Ex. Let $Y_1, Y_2, \dots$ be i.i.d. with mean $\mu \neq 0$ and variance $\sigma^2$.

Create a statistic

\[T_h = \frac{\sqrt{n} (\bar Y_n - \mu)}{Y_n^3 + \mu^3}\]

We can solve the components as

\[\begin{aligned} \sqrt{n}(\bar Y_n - \mu) \overset{d}{\to} \sigma Z, Z \sim \mathcal{N}(0, 1) \textrm{ by CLT} \\ \bar{Y}_n \to \mu \textrm{ by LLN } \\ \bar Y_n^3 + \mu^3 \to 2 \mu^3 \textrm{ by CMT} \\ T_h \overset{d}{\to} \frac{\sigma Z}{2 \mu^3} \sim \mathcal{N}(0, \sigma^2 / (4\mu^6)) \end{aligned}\]

Delta method

Thm (Delta method). Let $g$ be a differentiable function. Suppose $\sqrt{n} (T_n - \theta) \overset{d}{\to} \mathcal{N}(0, \sigma^2)$, where $T_n$ is an r.v. and $\theta$ is a constant. Then,

\[\sqrt{n} (g(T_n) - g(\theta)) \overset{d}{\to} \mathcal{N} \left( 0, (g'(\theta))^2 \sigma^2 \right)\] \[T_n - \theta = \frac{1}{\sqrt n} \sqrt n (T_n - \theta)\]

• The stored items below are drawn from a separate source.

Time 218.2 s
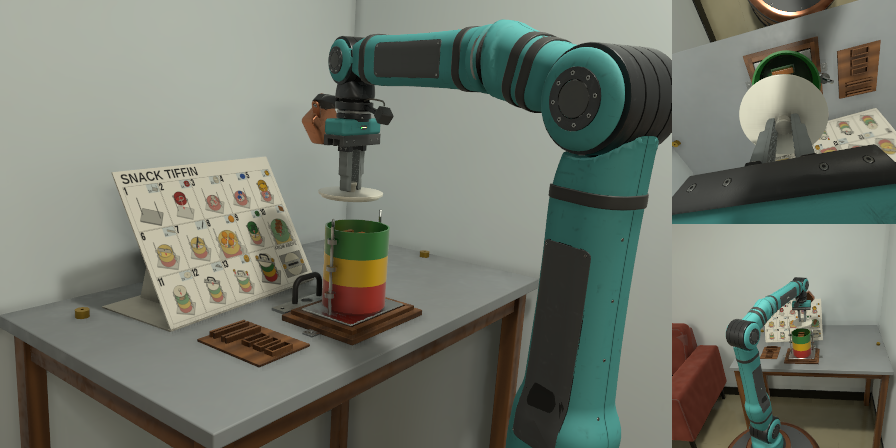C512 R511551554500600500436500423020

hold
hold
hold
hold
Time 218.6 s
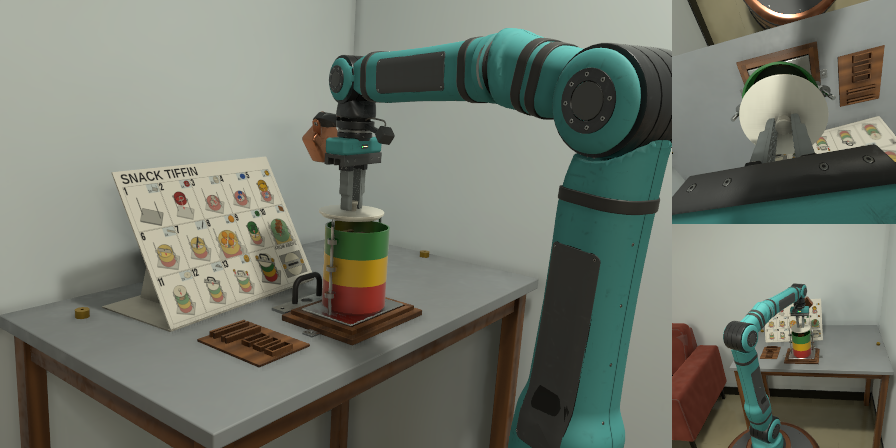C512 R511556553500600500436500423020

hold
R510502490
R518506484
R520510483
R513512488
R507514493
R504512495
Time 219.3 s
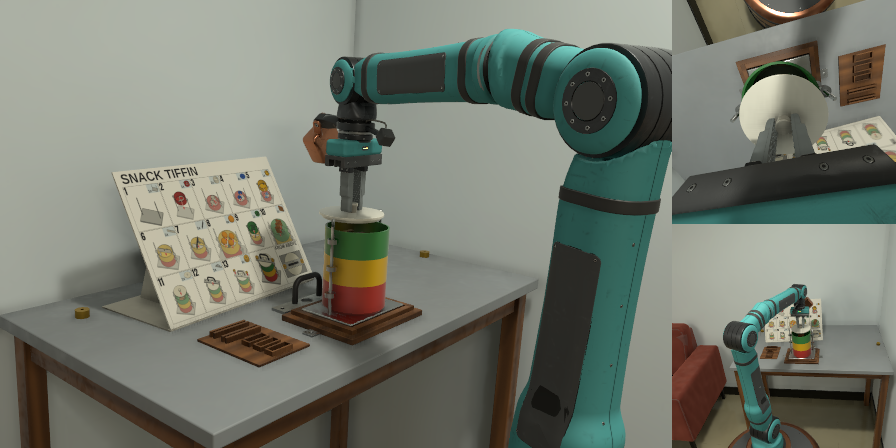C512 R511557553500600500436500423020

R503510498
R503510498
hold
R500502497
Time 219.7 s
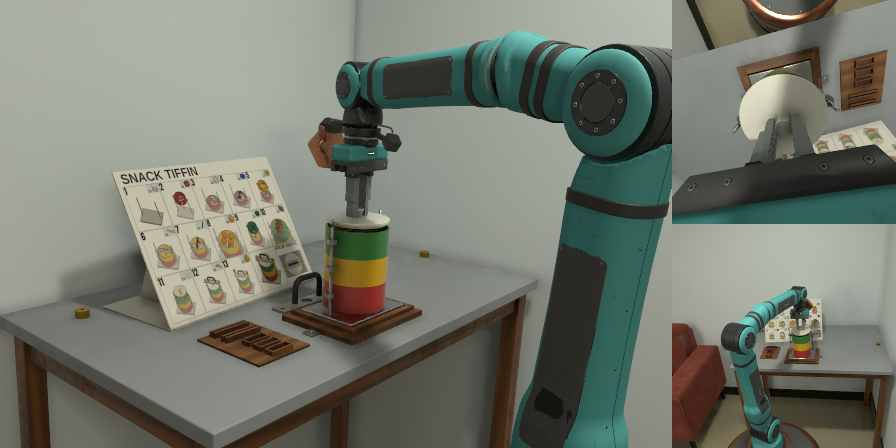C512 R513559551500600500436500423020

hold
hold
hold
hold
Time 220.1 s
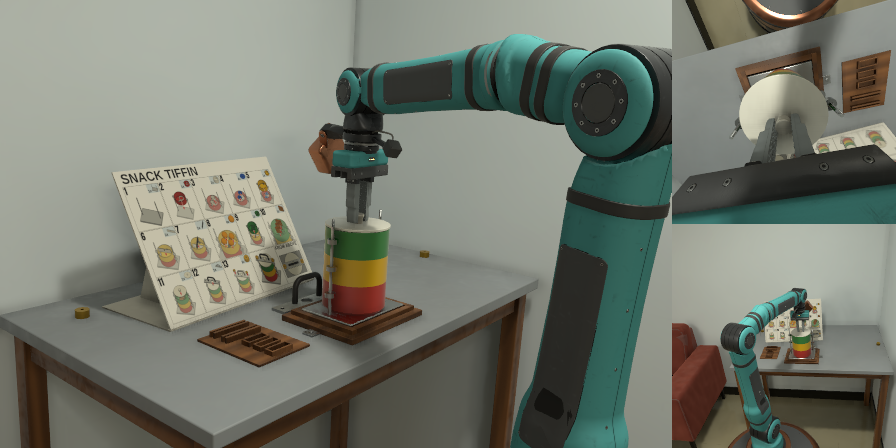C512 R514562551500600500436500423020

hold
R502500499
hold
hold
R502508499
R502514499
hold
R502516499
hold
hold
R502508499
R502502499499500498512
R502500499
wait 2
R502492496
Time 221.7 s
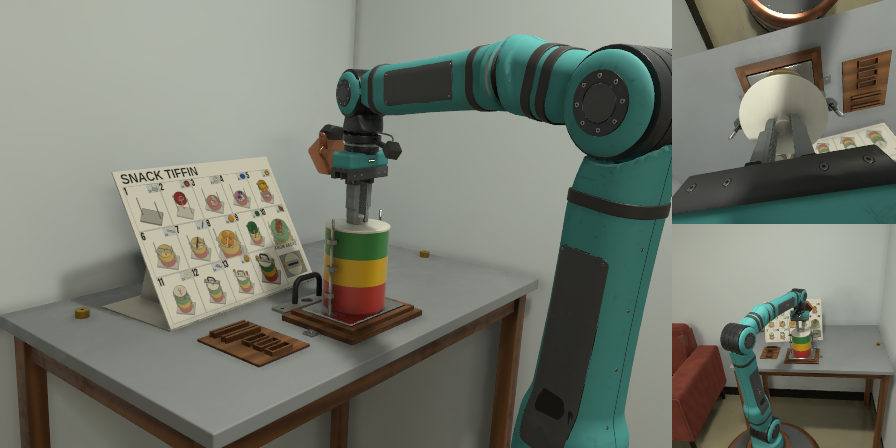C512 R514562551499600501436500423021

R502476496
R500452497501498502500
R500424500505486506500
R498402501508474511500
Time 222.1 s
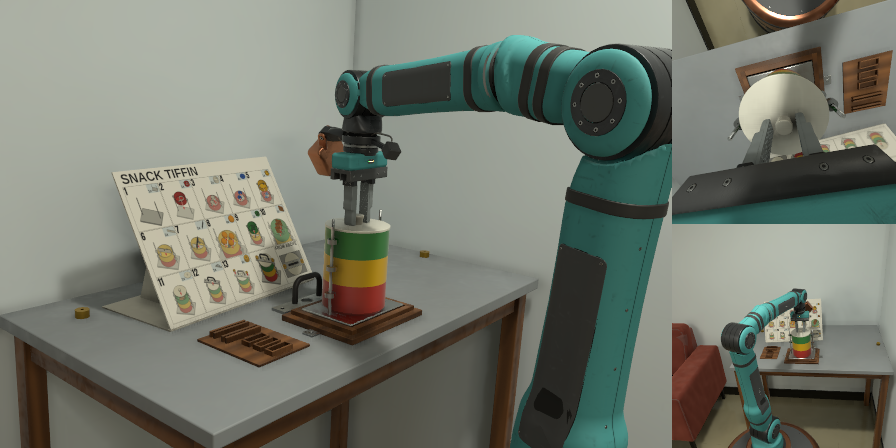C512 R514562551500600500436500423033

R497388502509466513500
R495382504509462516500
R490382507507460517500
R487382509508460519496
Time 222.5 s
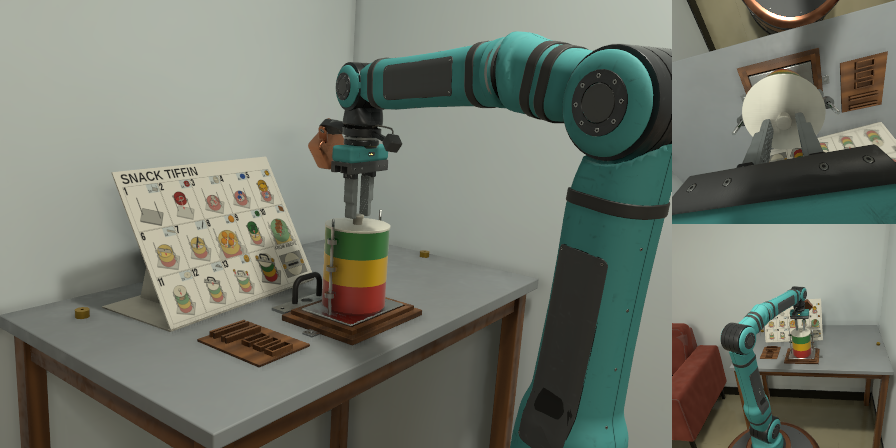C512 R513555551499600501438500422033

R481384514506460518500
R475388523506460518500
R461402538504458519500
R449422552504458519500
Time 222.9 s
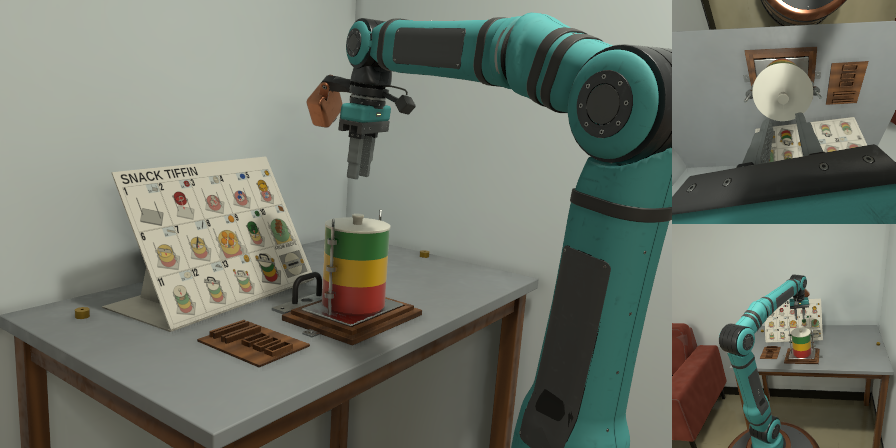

Thm (Delta method restatement). If $T_n \dot\sim \mathcal{N}(\theta, \frac{\sigma^2}{n})$, then $g(T_n) \dot\sim \mathcal{N}\left(g(\theta), \frac{g’(\theta)^2 \sigma^2}{n}\right)$

Examples

Ex Let $T \sim \textrm{Pois}(\lambda)$. The Poisson distribution is $\approx \mathcal{N}(\lambda, \lambda)$ for large $\lambda$, where $\lambda \geq 0$ and preferable $\geq 100$.

We have $\sqrt{T} \sim \mathcal{N}(\sqrt{\lambda}, 1/4)$. When $g(x) = x^{1/2}$, we have $g’(x) = \frac{1}{2} x^{-1/2}$. This has the effect of stabilizing the variance. No matter how large $\lambda$ is, this particular transformation will always result in a variance of $1/4$.

Properties of MLE

Under regularity conditions, $\hat\theta$ exists and is consistent (converges to the estimand in probability, i.e., $\hat\theta \overset{p}{\to} \theta^\ast$.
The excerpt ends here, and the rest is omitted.